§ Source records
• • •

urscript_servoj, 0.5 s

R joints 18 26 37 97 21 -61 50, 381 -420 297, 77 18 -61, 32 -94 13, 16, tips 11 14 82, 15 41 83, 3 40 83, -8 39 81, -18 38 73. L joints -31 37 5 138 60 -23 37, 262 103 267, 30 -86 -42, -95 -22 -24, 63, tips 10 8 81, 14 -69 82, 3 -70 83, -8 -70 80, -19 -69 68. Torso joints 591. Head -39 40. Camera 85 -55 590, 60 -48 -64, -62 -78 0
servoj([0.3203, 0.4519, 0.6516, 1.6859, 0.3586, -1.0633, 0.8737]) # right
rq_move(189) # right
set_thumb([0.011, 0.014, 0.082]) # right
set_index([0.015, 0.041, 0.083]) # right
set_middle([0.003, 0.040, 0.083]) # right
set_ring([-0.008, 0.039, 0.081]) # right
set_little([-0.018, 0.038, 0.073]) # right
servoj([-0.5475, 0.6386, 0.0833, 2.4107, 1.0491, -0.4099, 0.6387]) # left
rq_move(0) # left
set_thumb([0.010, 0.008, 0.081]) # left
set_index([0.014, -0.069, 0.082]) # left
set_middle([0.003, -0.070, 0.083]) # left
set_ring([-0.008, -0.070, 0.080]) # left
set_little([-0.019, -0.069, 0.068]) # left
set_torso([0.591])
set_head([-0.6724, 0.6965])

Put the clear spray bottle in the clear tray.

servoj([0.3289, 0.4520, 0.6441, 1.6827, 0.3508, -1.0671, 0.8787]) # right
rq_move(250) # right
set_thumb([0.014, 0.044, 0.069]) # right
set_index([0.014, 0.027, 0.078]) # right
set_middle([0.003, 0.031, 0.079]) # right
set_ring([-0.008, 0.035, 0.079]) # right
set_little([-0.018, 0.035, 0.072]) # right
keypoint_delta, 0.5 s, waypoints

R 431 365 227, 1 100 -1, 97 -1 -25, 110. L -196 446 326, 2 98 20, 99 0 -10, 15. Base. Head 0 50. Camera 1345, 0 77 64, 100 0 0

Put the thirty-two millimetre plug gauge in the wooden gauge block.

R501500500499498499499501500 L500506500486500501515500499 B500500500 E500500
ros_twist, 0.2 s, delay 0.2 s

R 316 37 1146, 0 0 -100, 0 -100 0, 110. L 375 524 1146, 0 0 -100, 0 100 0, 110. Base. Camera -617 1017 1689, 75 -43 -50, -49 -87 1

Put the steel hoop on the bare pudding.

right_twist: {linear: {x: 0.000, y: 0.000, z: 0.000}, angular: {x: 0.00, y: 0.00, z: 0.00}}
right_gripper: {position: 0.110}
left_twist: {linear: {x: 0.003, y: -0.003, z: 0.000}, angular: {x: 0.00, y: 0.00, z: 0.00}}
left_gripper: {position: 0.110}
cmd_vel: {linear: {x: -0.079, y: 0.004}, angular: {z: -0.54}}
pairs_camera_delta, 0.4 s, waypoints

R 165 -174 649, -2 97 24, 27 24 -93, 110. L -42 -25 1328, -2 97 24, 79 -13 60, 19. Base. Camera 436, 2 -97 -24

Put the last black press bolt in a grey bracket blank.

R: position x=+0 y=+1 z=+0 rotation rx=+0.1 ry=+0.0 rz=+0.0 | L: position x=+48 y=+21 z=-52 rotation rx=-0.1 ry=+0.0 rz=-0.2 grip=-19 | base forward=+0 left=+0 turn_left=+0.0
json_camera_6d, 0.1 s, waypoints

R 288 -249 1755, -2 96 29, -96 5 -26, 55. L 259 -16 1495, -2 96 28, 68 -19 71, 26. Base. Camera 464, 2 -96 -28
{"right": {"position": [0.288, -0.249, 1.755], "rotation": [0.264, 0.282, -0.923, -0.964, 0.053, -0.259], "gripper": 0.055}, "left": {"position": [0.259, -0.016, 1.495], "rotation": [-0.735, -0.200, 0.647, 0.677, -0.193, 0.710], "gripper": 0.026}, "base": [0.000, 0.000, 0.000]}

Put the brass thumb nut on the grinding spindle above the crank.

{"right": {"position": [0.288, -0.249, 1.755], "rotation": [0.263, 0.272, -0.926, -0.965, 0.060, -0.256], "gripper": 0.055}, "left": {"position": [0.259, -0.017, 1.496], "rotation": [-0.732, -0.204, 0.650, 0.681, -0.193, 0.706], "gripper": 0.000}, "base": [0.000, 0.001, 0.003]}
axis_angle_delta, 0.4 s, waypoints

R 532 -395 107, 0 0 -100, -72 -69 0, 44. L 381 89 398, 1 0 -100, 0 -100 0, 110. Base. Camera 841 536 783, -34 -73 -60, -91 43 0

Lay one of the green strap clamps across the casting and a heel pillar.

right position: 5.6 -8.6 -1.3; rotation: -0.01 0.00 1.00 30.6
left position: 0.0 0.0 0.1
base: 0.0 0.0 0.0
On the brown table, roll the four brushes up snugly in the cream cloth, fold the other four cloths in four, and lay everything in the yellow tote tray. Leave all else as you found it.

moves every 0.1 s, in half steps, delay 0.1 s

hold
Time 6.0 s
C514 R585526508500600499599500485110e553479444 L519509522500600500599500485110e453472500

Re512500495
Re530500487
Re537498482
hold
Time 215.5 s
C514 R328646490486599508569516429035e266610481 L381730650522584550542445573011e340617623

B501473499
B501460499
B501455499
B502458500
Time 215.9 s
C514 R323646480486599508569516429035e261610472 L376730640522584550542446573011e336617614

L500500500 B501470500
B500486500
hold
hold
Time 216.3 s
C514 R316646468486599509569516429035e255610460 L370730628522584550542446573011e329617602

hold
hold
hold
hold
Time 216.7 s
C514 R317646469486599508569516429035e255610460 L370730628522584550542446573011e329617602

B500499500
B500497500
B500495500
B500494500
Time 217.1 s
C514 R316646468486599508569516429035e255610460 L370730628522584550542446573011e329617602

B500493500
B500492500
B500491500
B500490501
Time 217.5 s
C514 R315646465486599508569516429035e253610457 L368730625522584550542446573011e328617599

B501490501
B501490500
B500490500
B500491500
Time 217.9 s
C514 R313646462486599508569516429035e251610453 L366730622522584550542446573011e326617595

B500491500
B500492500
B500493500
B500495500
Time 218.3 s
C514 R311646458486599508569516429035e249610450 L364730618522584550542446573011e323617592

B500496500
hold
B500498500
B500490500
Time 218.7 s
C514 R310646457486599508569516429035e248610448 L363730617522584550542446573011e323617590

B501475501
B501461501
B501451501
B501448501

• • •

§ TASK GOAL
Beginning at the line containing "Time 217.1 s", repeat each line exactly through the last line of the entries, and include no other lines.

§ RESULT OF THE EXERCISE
Time 217.1 s
C514 R316646468486599508569516429035e255610460 L370730628522584550542446573011e329617602

B500493500
B500492500
B500491500
B500490501
Time 217.5 s
C514 R315646465486599508569516429035e253610457 L368730625522584550542446573011e328617599

B501490501
B501490500
B500490500
B500491500
Time 217.9 s
C514 R313646462486599508569516429035e251610453 L366730622522584550542446573011e326617595

B500491500
B500492500
B500493500
B500495500
Time 218.3 s
C514 R311646458486599508569516429035e249610450 L364730618522584550542446573011e323617592

B500496500
hold
B500498500
B500490500
Time 218.7 s
C514 R310646457486599508569516429035e248610448 L363730617522584550542446573011e323617590

B501475501
B501461501
B501451501
B501448501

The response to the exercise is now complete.